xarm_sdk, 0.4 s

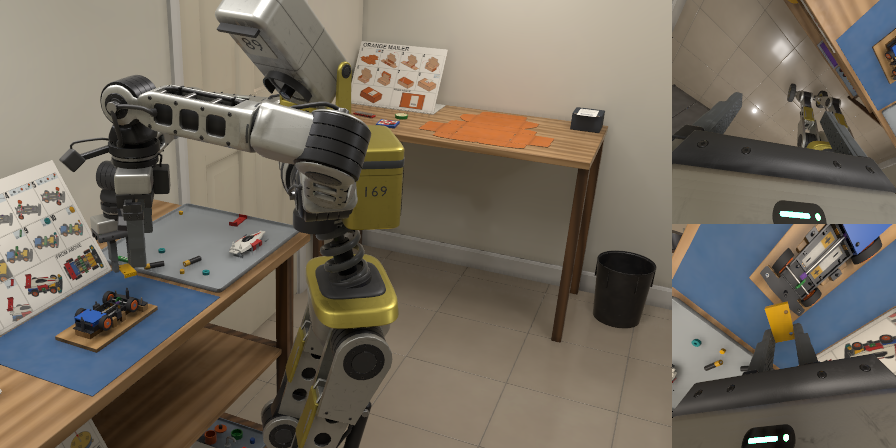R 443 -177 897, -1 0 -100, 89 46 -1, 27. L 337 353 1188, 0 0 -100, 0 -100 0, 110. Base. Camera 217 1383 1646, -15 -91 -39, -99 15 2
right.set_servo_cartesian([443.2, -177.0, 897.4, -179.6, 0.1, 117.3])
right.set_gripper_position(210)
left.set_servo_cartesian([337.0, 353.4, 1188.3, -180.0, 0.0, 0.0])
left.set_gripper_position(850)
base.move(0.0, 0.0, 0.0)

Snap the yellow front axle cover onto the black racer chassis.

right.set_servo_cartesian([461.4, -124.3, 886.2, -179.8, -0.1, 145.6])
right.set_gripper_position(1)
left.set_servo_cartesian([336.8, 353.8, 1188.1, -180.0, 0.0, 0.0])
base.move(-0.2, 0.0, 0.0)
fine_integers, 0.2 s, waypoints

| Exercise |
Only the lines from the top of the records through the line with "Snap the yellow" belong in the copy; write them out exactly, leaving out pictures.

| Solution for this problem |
xarm_sdk, 0.4 s

R 443 -177 897, -1 0 -100, 89 46 -1, 27. L 337 353 1188, 0 0 -100, 0 -100 0, 110. Base. Camera 217 1383 1646, -15 -91 -39, -99 15 2
right.set_servo_cartesian([443.2, -177.0, 897.4, -179.6, 0.1, 117.3])
right.set_gripper_position(210)
left.set_servo_cartesian([337.0, 353.4, 1188.3, -180.0, 0.0, 0.0])
left.set_gripper_position(850)
base.move(0.0, 0.0, 0.0)

Snap the yellow front axle cover onto the black racer chassis.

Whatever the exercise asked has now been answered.